Беду бедуй, а жизнь живи! — словно леший забредил над душой, выгоняя человека из своего царства. Кондрат послушно заторопился. Срезал лезвием топора сбрую с Мухи, притащил два березовых отколыша в сажень длиной — всю березку было не увезти, смастерил упряжь из обрывков вожжей и тронулся в обратную дорогу. Выбрался из леса, когда навернулась тьма и смыла закат с берез. Безжалостно вываливая силу-моченьку, с лошадиным норовом он волочил за собой сани. По заснеженной беспутице во всю вольную гулял ветер, то сбивая, то опять выгоняя Кондрата на дорогу. Совсем рядом, в подлесных логах, закипала метель...
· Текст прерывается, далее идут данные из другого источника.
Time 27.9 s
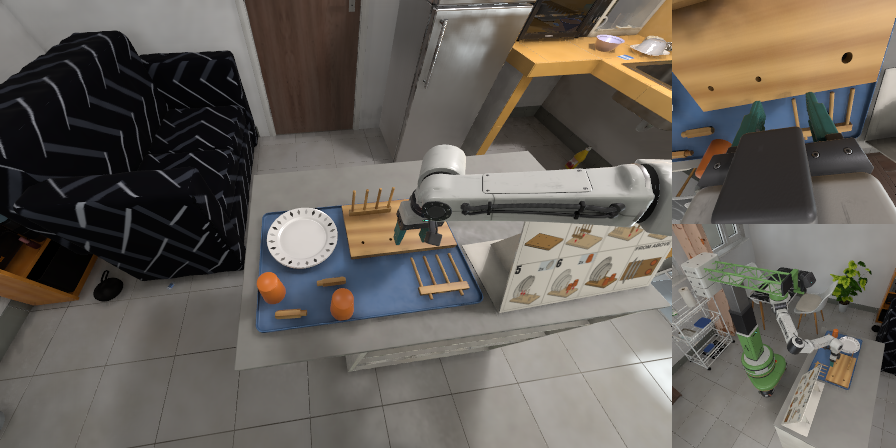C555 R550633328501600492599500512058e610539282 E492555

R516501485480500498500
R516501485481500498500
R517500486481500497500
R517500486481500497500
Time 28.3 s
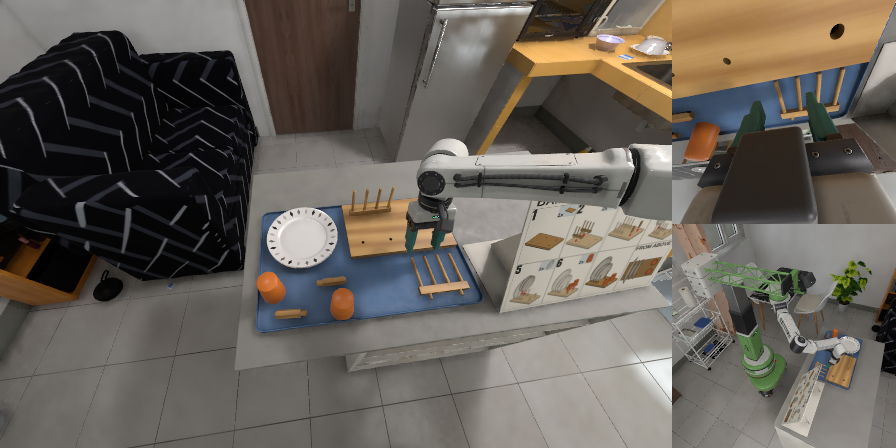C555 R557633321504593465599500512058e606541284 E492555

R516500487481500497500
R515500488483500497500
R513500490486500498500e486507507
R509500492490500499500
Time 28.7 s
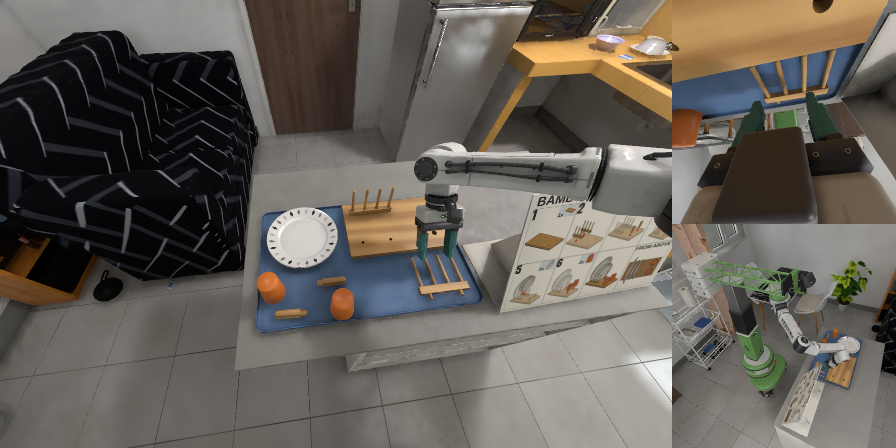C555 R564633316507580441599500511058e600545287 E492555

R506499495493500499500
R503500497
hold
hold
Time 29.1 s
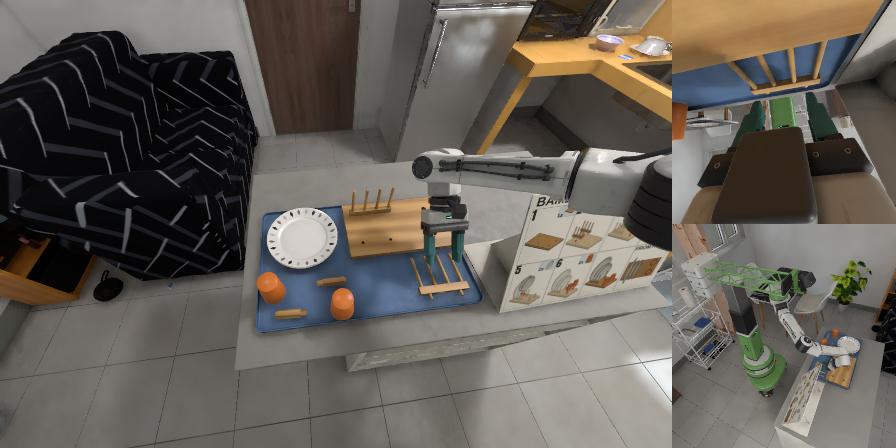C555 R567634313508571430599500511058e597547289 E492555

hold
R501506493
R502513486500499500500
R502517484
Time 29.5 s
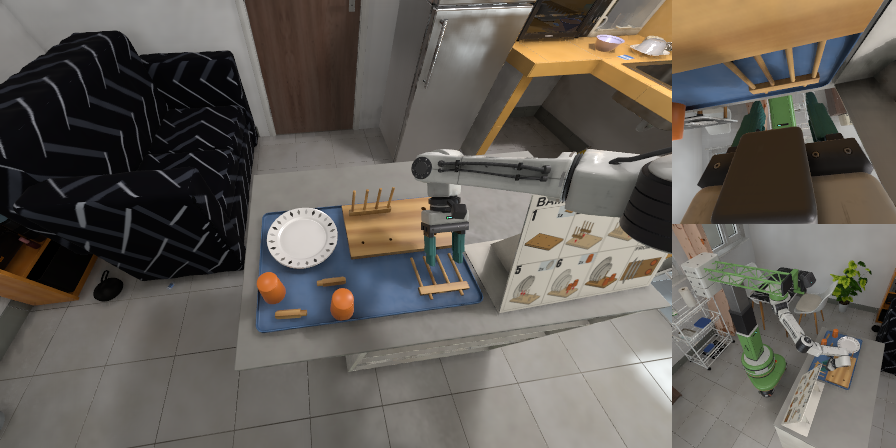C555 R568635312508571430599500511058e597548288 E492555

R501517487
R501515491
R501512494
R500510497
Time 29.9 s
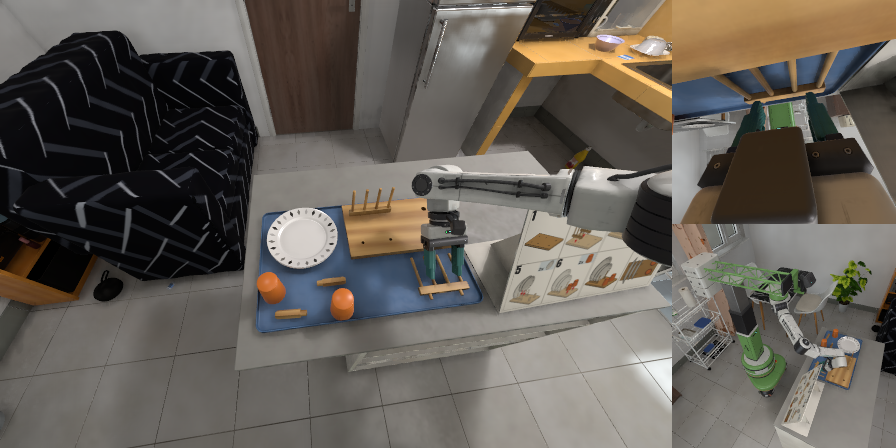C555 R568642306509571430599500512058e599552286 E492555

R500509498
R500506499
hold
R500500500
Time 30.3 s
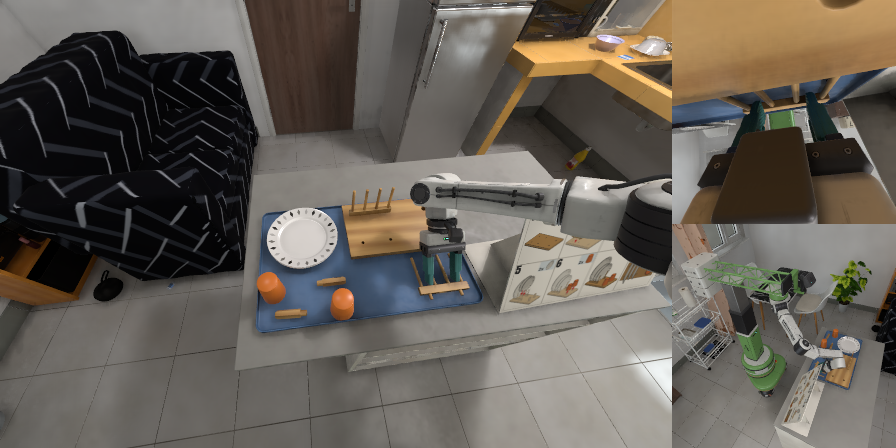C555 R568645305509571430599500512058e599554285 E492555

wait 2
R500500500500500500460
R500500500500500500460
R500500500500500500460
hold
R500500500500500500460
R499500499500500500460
Кондрат вернулся в деревню далеко за полночь. Метель, не совладав с ним, отстала и скрылась в черноте леса. На посветлевшем небе над деревней, словно на большую гору с хрустом карабкался поджарый месяц, пуская с высоты морозные кольца. Не входя в избу, Кондрат наколол при небесном свете березовых поленцев, по силе наложил их на руку и понес горку в дом. Клубы белесого холода ворвались в избу, прежде чем вошел сам, и застлали все, даже огневое семечко лампадки. А когда морозный дым лег на пол и вновь засветился божий угол, Кондрат увидел Ульяну. Уже обмытая, в чистой исподней рубахе, с недоплетенной косой на груди, она лежала на голом столе. Старухи легонько взвыли, завидев Кондрата, и, словно виноватые, отступили от покойницы. С ледяным звоном посыпались с руки поленья. Топча их разбухшими лаптями, Кондрат прошел к жене. Ни глаз открыть, ни косы тронуть. Только и нашел силы Кондрат — подложить рукавицы под голову: выше легла Ульяна, прямее и мягче полился лампадный свет на примиренное лицо. Смешливый узелок почернелых губ вот-вот развяжется — и скажет она: «Дурачок ты, Кондратка, не плачь, мне так хорошо, что и не думалось...»
— В смертной радости истекла, — прошептала одна из старух, крестясь и всхлипывая. — Безгрешна и чиста, как синь-слеза в благости...
— Нет в смерти блага! — вскинулся на старушечий голос Кондрат, а сам горько подумал: «Как же это меня угораздило такой подарок тому свету сделать?»
Какая была красота!.. И все вдруг досталось одной смерти. Все выклевала по кровинке эта несуразная сила. Стон избяной тьмы мутил душу Кондрата. Вспомнилась просьба умирающей Ульяны — березой бы печь натопить. Кроме навозного тлена да соломенного дыма, и не видела ничего молодая еще хозяйка. Чем представился бы ей березовый огонь? Что она гадала увидеть в том чистом огне?..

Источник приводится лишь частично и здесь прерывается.